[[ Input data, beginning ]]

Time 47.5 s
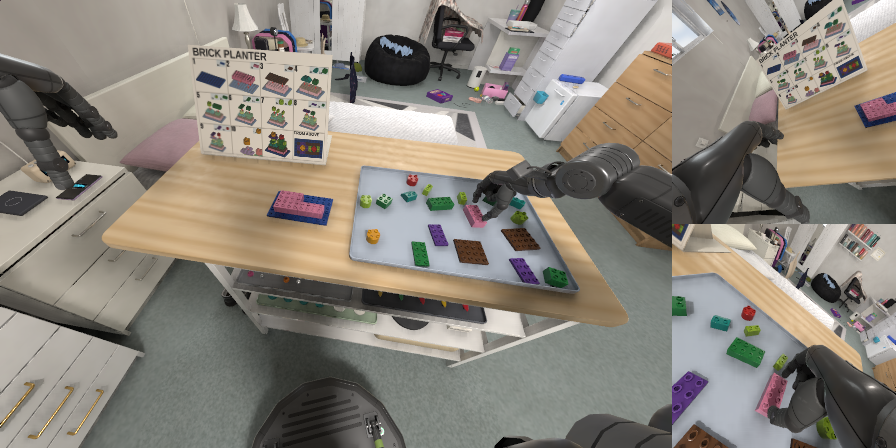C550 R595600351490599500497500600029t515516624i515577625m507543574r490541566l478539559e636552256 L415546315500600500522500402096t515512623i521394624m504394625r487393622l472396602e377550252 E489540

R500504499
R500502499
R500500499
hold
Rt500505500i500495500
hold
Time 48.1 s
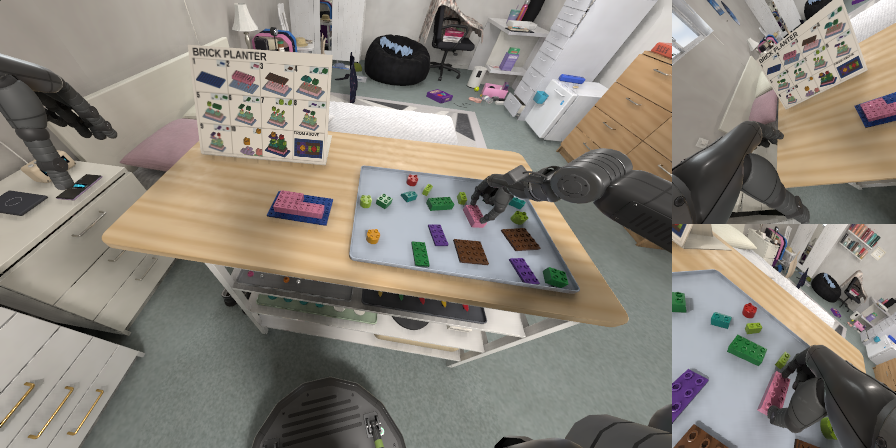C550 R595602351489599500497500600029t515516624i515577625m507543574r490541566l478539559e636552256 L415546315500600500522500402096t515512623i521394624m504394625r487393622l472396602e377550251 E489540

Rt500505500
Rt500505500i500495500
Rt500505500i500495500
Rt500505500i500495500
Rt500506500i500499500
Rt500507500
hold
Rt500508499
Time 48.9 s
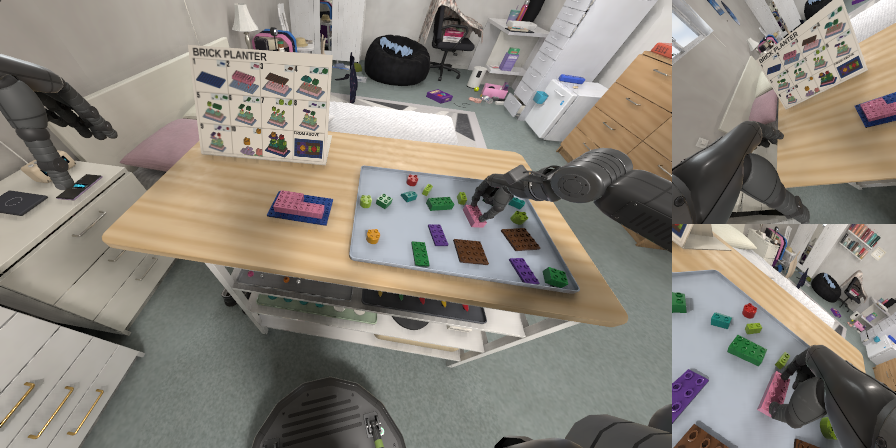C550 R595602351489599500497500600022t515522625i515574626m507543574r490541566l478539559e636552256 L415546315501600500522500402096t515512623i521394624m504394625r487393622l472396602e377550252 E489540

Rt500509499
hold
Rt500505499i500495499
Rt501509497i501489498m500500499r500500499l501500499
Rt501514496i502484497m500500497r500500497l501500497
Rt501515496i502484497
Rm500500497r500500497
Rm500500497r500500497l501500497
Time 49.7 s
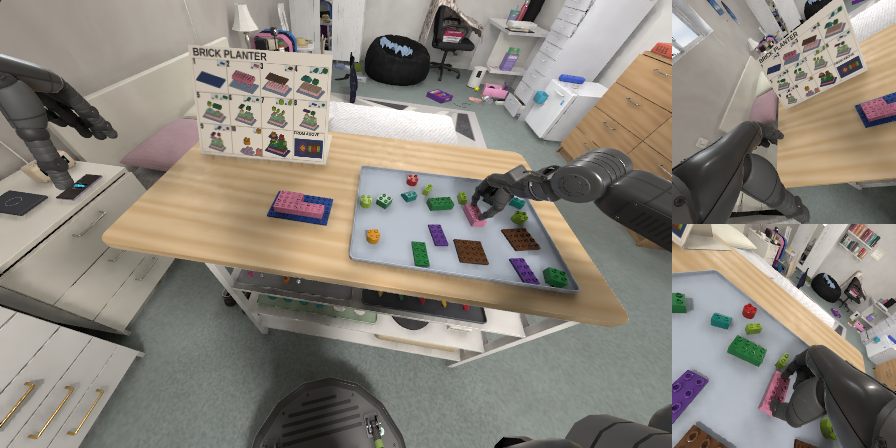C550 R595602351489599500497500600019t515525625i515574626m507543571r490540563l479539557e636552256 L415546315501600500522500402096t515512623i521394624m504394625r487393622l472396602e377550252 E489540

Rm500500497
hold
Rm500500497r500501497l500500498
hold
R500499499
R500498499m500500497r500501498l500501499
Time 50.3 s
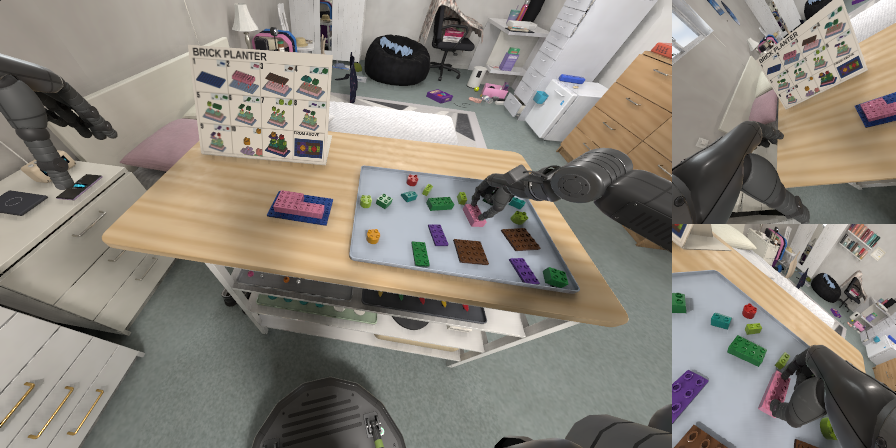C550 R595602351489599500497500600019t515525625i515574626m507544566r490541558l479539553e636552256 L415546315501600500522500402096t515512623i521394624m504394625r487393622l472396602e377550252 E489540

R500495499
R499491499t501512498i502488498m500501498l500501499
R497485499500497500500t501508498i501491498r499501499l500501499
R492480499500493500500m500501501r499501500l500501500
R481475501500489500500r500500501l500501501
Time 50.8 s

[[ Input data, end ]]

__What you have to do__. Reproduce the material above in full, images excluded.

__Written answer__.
Time 47.5 s
C550 R595600351490599500497500600029t515516624i515577625m507543574r490541566l478539559e636552256 L415546315500600500522500402096t515512623i521394624m504394625r487393622l472396602e377550252 E489540

R500504499
R500502499
R500500499
hold
Rt500505500i500495500
hold
Time 48.1 s
C550 R595602351489599500497500600029t515516624i515577625m507543574r490541566l478539559e636552256 L415546315500600500522500402096t515512623i521394624m504394625r487393622l472396602e377550251 E489540

Rt500505500
Rt500505500i500495500
Rt500505500i500495500
Rt500505500i500495500
Rt500506500i500499500
Rt500507500
hold
Rt500508499
Time 48.9 s
C550 R595602351489599500497500600022t515522625i515574626m507543574r490541566l478539559e636552256 L415546315501600500522500402096t515512623i521394624m504394625r487393622l472396602e377550252 E489540

Rt500509499
hold
Rt500505499i500495499
Rt501509497i501489498m500500499r500500499l501500499
Rt501514496i502484497m500500497r500500497l501500497
Rt501515496i502484497
Rm500500497r500500497
Rm500500497r500500497l501500497
Time 49.7 s
C550 R595602351489599500497500600019t515525625i515574626m507543571r490540563l479539557e636552256 L415546315501600500522500402096t515512623i521394624m504394625r487393622l472396602e377550252 E489540

Rm500500497
hold
Rm500500497r500501497l500500498
hold
R500499499
R500498499m500500497r500501498l500501499
Time 50.3 s
C550 R595602351489599500497500600019t515525625i515574626m507544566r490541558l479539553e636552256 L415546315501600500522500402096t515512623i521394624m504394625r487393622l472396602e377550252 E489540

R500495499
R499491499t501512498i502488498m500501498l500501499
R497485499500497500500t501508498i501491498r499501499l500501499
R492480499500493500500m500501501r499501500l500501500
R481475501500489500500r500500501l500501501
Time 50.8 s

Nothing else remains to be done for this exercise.